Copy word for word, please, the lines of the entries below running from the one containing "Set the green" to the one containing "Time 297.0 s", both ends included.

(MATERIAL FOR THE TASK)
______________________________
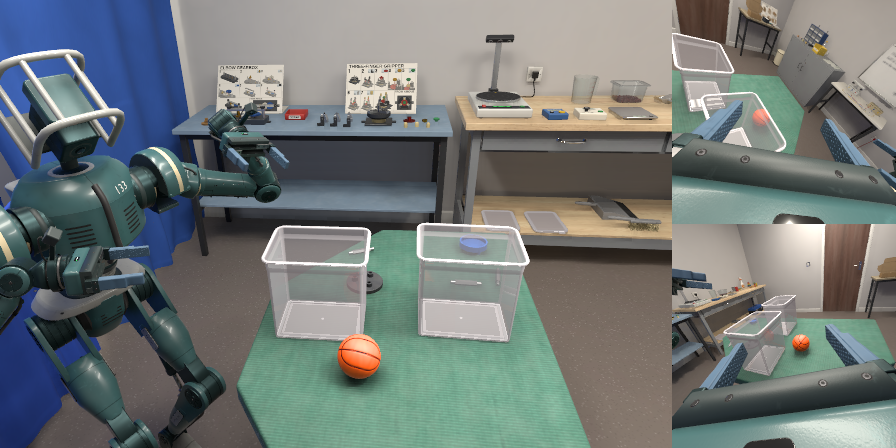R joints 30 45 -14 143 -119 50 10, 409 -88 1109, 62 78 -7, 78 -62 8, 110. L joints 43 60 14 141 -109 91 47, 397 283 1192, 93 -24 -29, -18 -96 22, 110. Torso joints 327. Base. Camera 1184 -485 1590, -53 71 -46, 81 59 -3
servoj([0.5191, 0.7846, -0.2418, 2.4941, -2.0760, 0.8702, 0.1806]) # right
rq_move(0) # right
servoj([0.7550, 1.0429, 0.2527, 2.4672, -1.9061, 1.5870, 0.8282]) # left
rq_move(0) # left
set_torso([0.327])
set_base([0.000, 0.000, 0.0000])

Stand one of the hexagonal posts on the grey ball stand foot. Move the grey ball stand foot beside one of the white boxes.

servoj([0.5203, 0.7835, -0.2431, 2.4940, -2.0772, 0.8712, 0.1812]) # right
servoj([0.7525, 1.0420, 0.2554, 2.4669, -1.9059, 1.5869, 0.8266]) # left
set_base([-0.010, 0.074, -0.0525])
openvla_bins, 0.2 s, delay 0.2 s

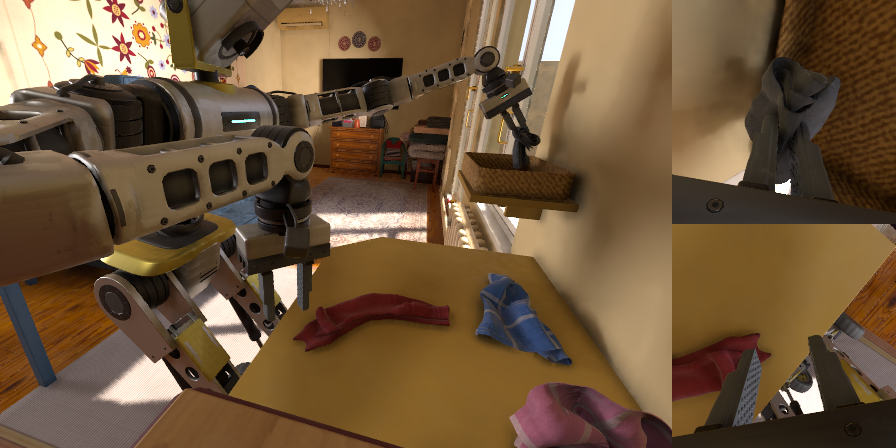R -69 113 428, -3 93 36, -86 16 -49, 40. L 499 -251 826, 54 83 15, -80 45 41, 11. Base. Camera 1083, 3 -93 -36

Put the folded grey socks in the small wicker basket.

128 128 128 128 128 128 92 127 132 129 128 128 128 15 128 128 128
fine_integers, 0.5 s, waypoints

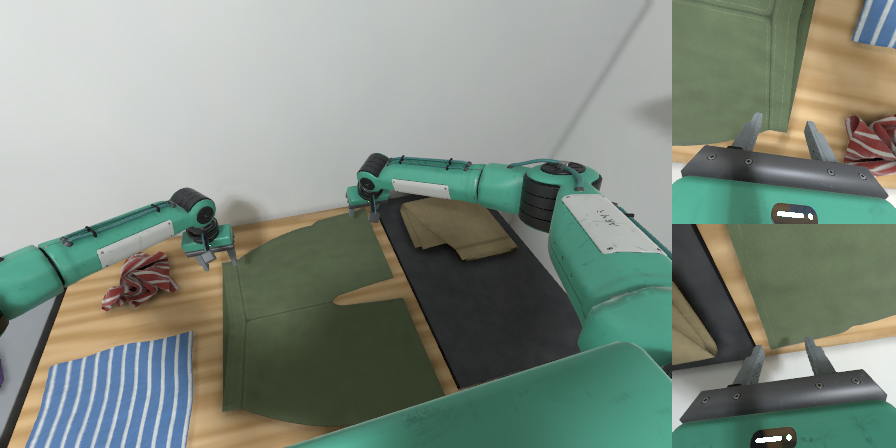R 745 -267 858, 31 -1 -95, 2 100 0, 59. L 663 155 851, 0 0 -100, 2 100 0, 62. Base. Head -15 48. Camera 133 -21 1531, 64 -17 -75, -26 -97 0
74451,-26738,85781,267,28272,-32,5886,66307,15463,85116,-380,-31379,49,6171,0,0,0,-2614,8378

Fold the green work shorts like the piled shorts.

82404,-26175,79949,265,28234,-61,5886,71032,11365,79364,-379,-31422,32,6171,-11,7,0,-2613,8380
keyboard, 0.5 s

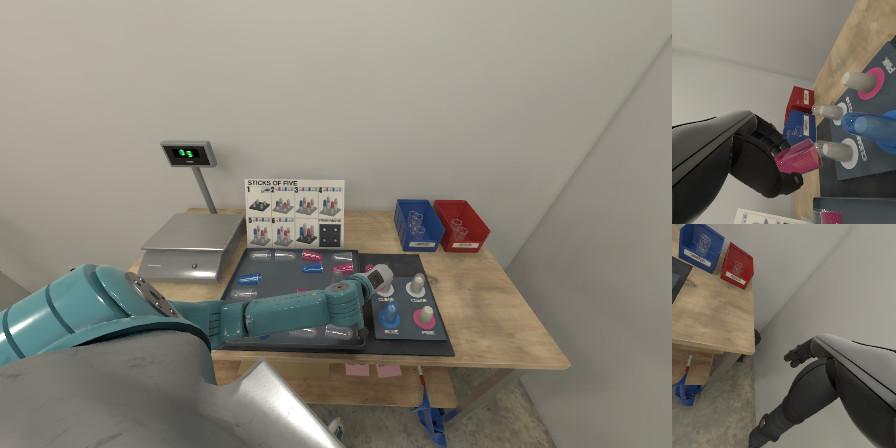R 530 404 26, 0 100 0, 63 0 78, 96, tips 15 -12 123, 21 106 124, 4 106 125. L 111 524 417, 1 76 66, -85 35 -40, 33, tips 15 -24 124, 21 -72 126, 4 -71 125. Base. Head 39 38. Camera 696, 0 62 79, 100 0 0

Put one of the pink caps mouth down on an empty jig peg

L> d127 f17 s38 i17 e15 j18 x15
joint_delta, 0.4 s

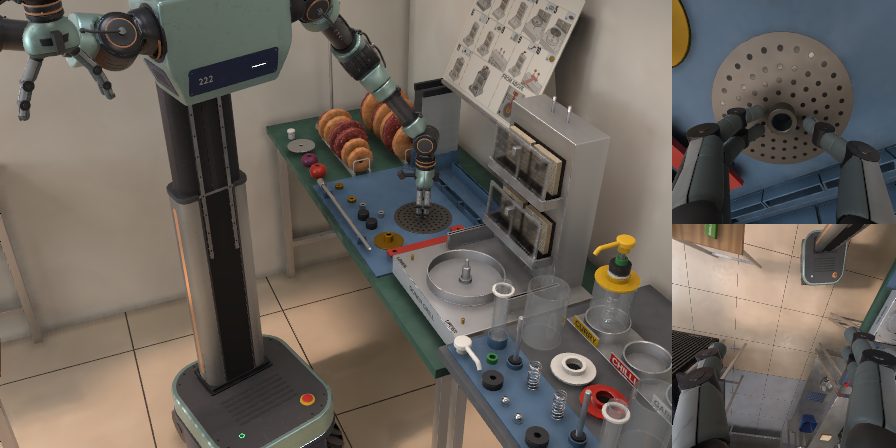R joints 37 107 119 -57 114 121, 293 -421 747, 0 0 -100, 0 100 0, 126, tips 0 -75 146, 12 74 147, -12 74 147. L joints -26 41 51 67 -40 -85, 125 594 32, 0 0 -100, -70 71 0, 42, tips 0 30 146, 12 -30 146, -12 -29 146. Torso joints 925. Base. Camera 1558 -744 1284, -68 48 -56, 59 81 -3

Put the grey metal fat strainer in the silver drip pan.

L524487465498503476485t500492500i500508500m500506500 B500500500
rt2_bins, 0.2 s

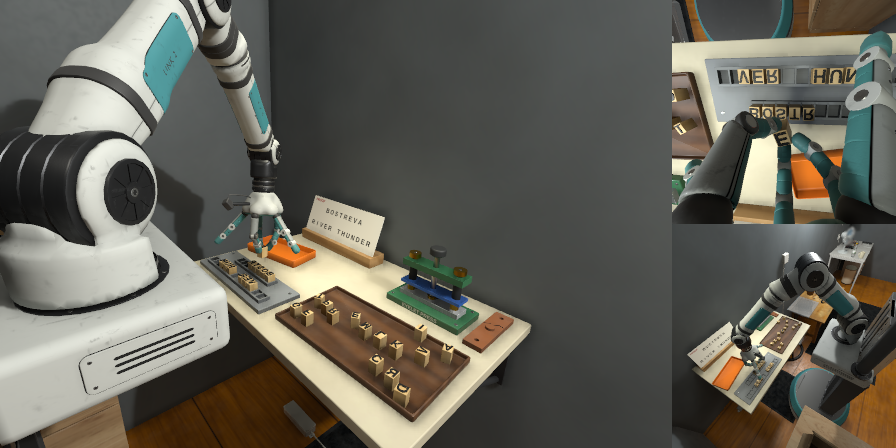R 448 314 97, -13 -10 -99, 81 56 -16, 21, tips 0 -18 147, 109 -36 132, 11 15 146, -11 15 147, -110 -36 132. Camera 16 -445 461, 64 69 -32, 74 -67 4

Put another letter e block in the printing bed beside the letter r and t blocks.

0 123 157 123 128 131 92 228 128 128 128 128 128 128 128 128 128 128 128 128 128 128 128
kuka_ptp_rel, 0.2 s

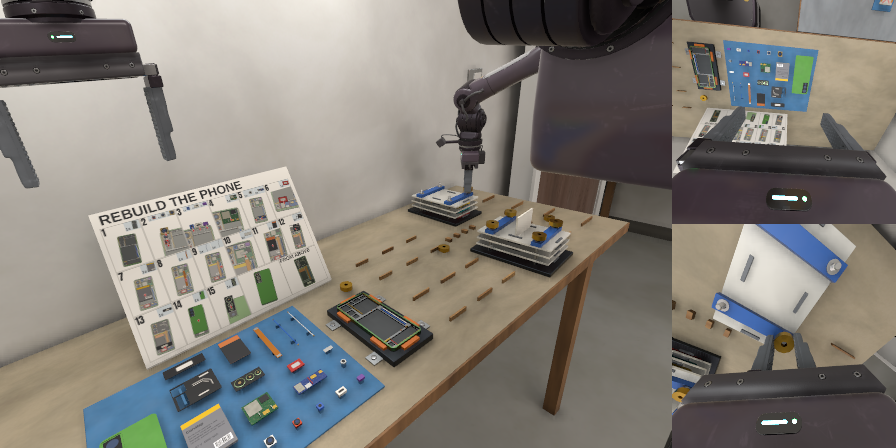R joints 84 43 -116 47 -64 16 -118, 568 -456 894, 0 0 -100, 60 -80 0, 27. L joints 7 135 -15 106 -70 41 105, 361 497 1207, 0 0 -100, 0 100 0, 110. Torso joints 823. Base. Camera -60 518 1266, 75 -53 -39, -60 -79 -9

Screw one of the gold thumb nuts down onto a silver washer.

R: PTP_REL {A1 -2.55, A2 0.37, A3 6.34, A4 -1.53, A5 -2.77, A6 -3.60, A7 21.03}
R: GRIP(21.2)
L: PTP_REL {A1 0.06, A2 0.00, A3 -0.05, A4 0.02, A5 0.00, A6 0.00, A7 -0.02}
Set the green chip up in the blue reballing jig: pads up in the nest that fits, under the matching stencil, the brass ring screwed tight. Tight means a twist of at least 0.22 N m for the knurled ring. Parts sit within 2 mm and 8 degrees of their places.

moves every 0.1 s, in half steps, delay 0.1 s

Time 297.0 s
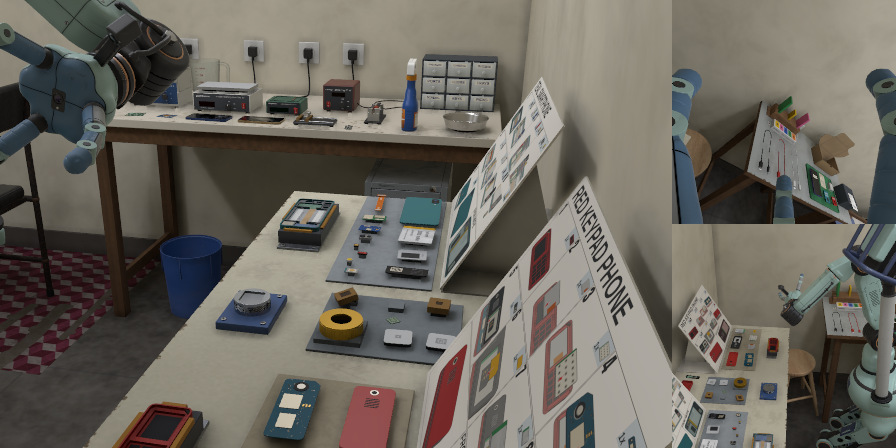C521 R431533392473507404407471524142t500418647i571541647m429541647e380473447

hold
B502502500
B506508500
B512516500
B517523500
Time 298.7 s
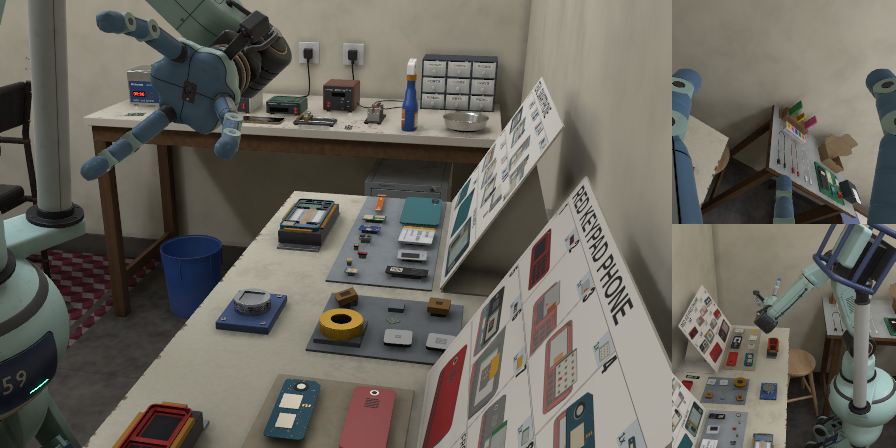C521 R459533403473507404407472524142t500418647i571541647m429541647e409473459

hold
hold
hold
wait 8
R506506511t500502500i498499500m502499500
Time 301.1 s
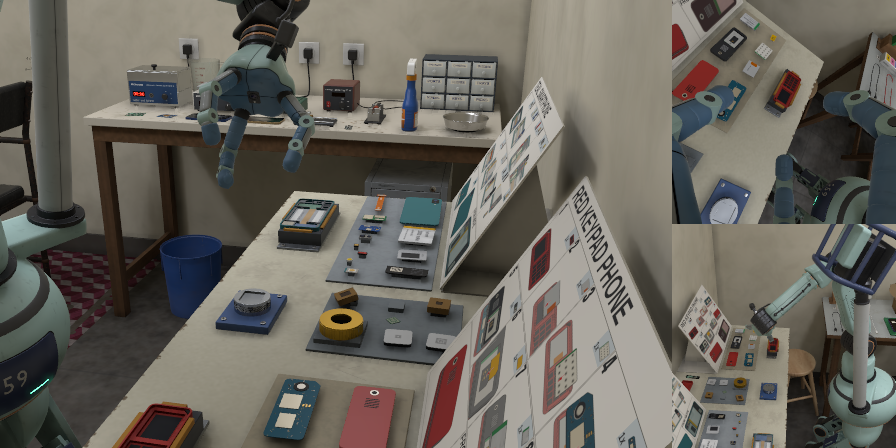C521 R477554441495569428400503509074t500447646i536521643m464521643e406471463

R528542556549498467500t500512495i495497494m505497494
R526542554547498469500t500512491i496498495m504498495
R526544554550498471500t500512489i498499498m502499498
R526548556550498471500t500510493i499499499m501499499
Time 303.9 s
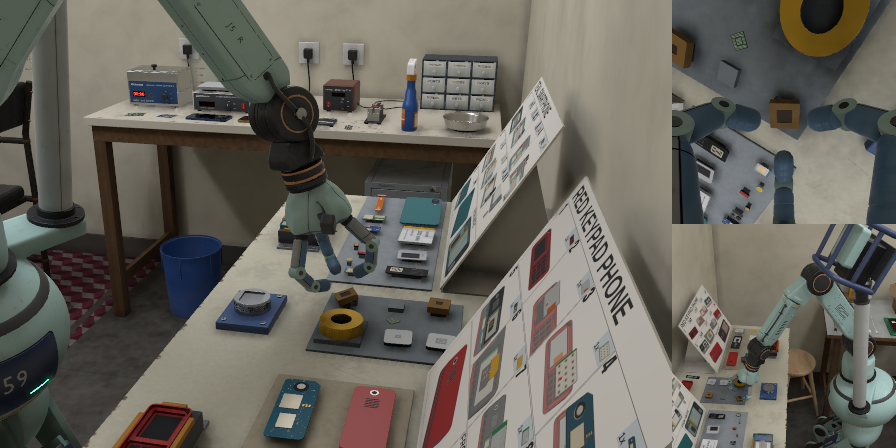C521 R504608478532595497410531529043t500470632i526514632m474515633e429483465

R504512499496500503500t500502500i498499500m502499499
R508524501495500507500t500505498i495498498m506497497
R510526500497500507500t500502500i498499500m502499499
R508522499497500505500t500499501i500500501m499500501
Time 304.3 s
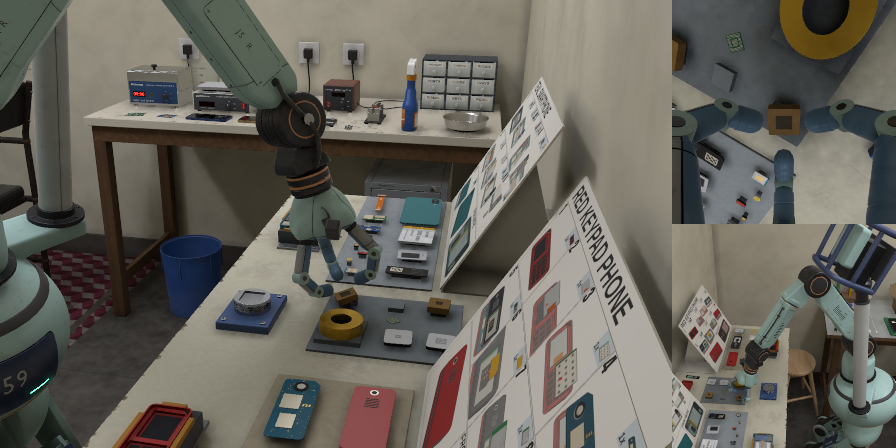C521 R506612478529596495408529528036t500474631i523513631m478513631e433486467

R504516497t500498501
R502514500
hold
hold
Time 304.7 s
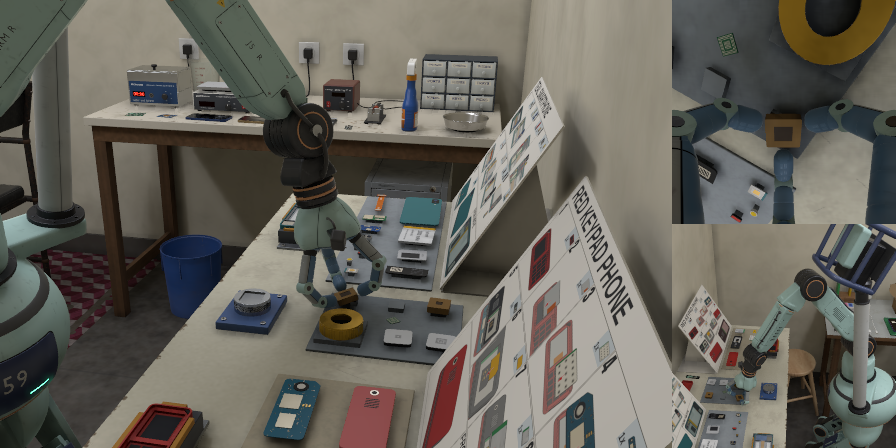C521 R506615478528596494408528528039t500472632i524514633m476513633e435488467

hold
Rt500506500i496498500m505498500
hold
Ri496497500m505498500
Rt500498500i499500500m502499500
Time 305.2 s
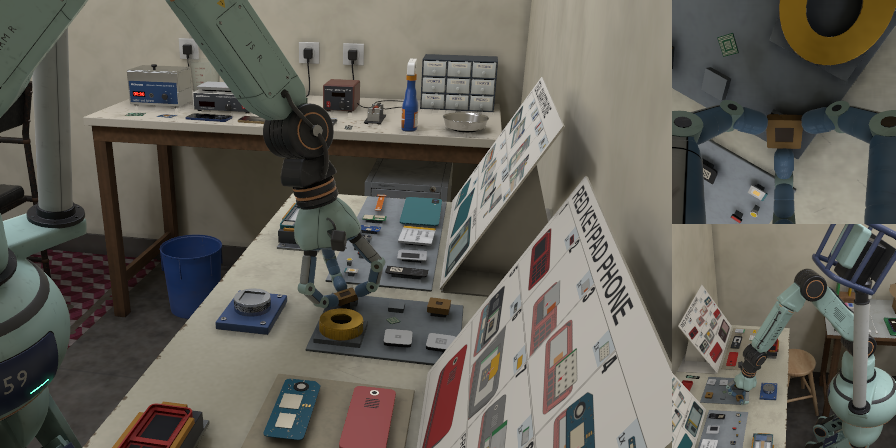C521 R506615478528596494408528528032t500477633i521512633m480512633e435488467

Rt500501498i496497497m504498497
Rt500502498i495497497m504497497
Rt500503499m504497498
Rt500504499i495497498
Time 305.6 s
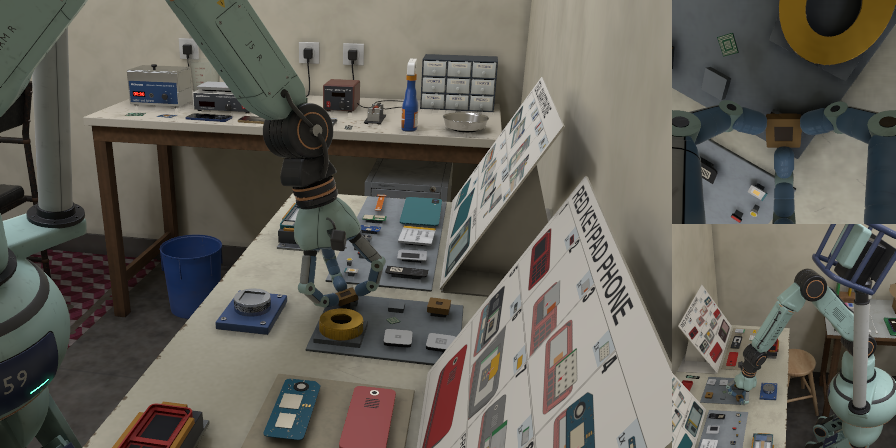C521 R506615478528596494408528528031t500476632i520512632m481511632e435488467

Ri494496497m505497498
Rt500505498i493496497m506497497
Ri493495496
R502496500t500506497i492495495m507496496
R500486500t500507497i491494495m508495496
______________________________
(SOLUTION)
Set the green chip up in the blue reballing jig: pads up in the nest that fits, under the matching stencil, the brass ring screwed tight. Tight means a twist of at least 0.22 N m for the knurled ring. Parts sit within 2 mm and 8 degrees of their places.

moves every 0.1 s, in half steps, delay 0.1 s

Time 297.0 s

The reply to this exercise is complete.